Bitcoin Twitter’s Skuld sang a historic moment, “first real world purchase” with Bitcoin, and critics etched the story into internet memories with headlines about the infamous Bitcoin pizza purchase.
But what if Hanyecz said he spent more than 10 times more Bitcoin after his historic purchase? And perhaps what if Honeyets said he did so as an ostensible repentance for his much more important contribution to Bitcoin in an uncertain childhood?
He was a technical pioneer in Bitcoin
The Penim Bra of Hanyecz’s Pizza Day Buying obscured his two important contributions to Bitcoin’s early technological development.
This post originally appeared in Blockspace Media, Editor-in-Chief by Colin Harper.
The first of these came on April 19, 2010, a few days after Hanyecz was registered with Bitcointalk. This is a forum founded by Nakamoto at, a watering hole for Bitcoin technical intellectuals (and still is).

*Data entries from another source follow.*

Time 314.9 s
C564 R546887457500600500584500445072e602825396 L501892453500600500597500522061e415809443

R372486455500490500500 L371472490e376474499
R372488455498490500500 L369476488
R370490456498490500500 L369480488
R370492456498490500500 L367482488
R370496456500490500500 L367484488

Hanyecz has created the first MacOS client for Bitcoin Core, the original and still dominant software implementation of nodes below the Bitcoin network.
Satoshi originally coded Bitcoin for Windows and Linux, but Hanyecz’s innovation allowed Macos devices to run software too. His contributions laid the foundation for all the following Macos-enabled Bitcoin wallets and applications.
But perhaps even greater than this was Honeyets’ discovery that he could minify Bitcoin with his computer’s graphics card (GPU). Up until this point, early adapters used computer processing units (CPUs) to mine Bitcoin, and the GPU is orders of magnitude more powerful than the CPUs of the task, so this innovation promoted Bitcoin mining forward much faster than Satoshi expected.
“I updated the Mac OS X binaries… I use GPUs to generate Bitcoin. This works very well if I have a good GPU like the Nvidia 8800.”
Discovery ignited Bitcoin’s first digital gold rush. Bitcoin’s total hashrate exploded 130,000% upward by the end of the year, and Bitcoin Miner has begun construction of a small mining farm for the first time. These setups, slapped together in basements, attics, garages and sheds, were prototypes for the industrial-scale Bitcoin mining farms that dominate today’s Bitcoin network.
Pizza was a tragedy
Hanyecz’s invention was so important that he himself acquired a virtual drop from Nakamoto atshi. And it is possible that the subsequent conversations influenced Honeyets’ famous pizza day purchase.
“The big attraction for new users is that anyone with a computer can generate free coins,” Satoshi wrote in Honeyets. “GPUs limit incentives early only to those with high-end GPU hardware. It’s inevitable that a GPU computing cluster will hog all the coins that were eventually generated, but we don’t want to speed up the day.”
In a 2019 interview with Bitcoin Magazine, Hanyecz told me, “I then stopped advertising (GPU mining).”
“I thought, ‘Man, I feel like I’ve crapped your project. Sorry, hey.’ He was worried that some people might be disappointed because they can’t mine blocks on the CPU,” Honeyts said.
Perhaps the conversation spurred it to serve 10,000 BTC on two big papajon pizzas on that fateful day, 15 years ago, May. In fact, he made multiple offers. In a 2019 interview, Hanyecz told me he spent nearly 100,000 BTC that year.
“I spent (all Bitcoin) on pizza a long time ago,” Honeyets wrote in a February 2014 Bitcointalk post. “Aside from changing a little single digit change, I spent everything I mined. You know, adapting to hash power is difficult, so in the end, mining wasn’t worth it.”
Hanyecz is looking at Hanyecz listed in the first Bitcointalk post that he received and spent on 81,432 BTC from this address from April to November 2010.
Laszlo Hanyecz’s Wallet 2010 History of Balance | Source: mempool.space
There’s no way to see if Hanyecz spent all of this on pizza, other items, or if he simply handed over Bitcoin to a new Bitcointalk member. However, he said it was an “open offer” in the original thread for buying pizza, but in August he said, “I can’t afford to continue doing that because I can’t generate thousands of coins a day. I’d like to thank everyone who’s already bought me pizza.”
The original purchase would be enough to wake up a sane person at night, with Bitcoin exceeding $100,000, let alone the repetitive ones that obviously occurred later. But at least in 2019, Hanyecz pissed the ordeal with humor. As he saw it, he committed culinary alchemy and converted his electricity and computing power into a cheap dinner. He didn’t think Bitcoin would command today’s price, so the deal was a victory for his book.
“We think both parties are doing a fair amount of trade, so there’s a trade happening,” he said. “I felt like I was defeating the internet and getting free food. “Man, I linked these GPUs together. Now I’m going to dig twice as fast. I’m just going to eat free food. I don’t have to buy food again…”
“So I mean, I coded this and mined Bitcoin and felt like I was beating the internet that day. I got pizza to contribute to open source projects. Usually my hobbies are time sink and money sink.